第A08版:广玉兰

与美同行

□杨谔

那天,我避开众人,选择与自然结伴同行。

我看到一棵巨大的垂枝樱下有一大群鸽子在雨雾中缩颈静默;

我看到丛竹中有一个小动物一动不动地盯着我,眼里闪过一丝疑惑;

我看到泉水轻松地跃过苍石、挤过涧草,向山下流去。

我走在一条铺满落叶的山道上,因为湿润的缘故,落叶变得分外软柔,踩上去悄无声息;细瘦的长松密布山野,仰视树梢所指,苍穹仿佛神秘的洞穴。

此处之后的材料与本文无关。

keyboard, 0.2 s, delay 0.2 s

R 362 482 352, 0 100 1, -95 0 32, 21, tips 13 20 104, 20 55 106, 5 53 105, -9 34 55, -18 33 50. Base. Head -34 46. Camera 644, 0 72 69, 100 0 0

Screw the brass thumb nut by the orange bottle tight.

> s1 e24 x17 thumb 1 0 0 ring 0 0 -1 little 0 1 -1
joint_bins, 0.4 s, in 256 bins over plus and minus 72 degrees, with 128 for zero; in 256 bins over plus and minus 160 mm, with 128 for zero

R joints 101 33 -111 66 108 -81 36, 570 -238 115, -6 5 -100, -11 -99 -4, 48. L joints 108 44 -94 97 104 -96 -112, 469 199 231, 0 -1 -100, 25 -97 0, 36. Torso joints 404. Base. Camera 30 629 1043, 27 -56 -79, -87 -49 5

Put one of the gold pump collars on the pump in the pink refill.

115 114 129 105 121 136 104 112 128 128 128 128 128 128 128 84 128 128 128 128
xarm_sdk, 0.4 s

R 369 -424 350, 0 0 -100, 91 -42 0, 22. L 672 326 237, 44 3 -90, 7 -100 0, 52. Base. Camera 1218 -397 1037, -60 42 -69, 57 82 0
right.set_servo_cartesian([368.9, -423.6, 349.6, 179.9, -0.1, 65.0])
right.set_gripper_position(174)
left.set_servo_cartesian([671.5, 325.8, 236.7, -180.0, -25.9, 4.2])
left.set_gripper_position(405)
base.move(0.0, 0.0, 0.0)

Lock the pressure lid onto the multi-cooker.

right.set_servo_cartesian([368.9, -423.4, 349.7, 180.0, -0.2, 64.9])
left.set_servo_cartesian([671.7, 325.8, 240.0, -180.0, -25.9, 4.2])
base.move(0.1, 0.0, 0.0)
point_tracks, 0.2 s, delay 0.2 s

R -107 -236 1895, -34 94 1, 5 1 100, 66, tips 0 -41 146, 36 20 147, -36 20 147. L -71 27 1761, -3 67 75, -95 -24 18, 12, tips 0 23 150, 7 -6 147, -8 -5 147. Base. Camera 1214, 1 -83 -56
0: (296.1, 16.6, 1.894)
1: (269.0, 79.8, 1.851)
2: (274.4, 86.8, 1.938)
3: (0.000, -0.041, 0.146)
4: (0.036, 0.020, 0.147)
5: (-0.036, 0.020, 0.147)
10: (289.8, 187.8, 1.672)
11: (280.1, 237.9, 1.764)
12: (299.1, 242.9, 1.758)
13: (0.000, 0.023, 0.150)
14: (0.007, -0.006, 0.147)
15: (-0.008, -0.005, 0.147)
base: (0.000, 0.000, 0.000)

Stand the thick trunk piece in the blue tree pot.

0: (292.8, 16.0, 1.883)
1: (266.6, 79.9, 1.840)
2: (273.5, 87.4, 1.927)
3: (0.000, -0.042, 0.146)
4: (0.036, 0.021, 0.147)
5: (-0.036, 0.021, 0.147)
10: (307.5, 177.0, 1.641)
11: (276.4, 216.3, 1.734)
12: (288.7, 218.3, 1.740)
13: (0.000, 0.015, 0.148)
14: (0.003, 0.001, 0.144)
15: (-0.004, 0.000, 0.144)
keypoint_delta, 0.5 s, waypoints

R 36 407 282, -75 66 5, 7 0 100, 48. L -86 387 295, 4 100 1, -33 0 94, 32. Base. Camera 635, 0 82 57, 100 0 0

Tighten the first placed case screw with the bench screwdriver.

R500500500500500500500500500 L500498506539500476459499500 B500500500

雾来了又去,去了又来,像抓不住的幽梦,像云的发梢拂过我的心尖。

偶合

郭沫若的行书似从杜牧、陆游出,当然也有可能是三个人在风格上有所偶合。三个人分处唐、宋、现代,均为大诗人,此为巧之一;书风若再偶合,真是巧上加巧。

是什么

艺术到底是什么?

让世人啧啧称赞的画得像、写得像、演得像,是技巧的初级阶段。高明的技巧应该是活的,既有模仿对象又有自己,有发展,能随机应变。

表现“真”,激发欣赏者去思索,这是高级艺术的特征之一。“真”是指事物的本质,是事物内在(心)的发展逻辑。艺术不是现实照搬再现,那样的理解未免太简单肤浅。艺术是真、善、美的“变形”,是人类美好信念的体现和象征。

批评

现在的批评文章读者之所以不喜欢读,一个非常重要的原因是其中有“一大撮”是“马屁文”“商业文”“胡说八道不知所云文”。也有不能归入此三类的,但板着脸说教,摆出严师、名家、大师的架子,论说滔滔,却搔不到痒处,没有自己的角度和观点,缺少生动形象的比喻,趣味对于它们而言就像一本永远封存的书。

我们首先需要一大批有热情的、敢说真话的批评家,其次希望多几个能够融会诸学而贯通之的“杂家式”的批评家。最后,希望批评分析能够深刻一点,表达能够轻松幽默一点。正话可以反说,反话不妨正说,不要担心读者会误解“尊意”,看不懂。

不容小视

这两年对“丑书”“丑画”的喊打喊杀之声不断,但至今仍没有一个较为明确的能为各方所接受的界定。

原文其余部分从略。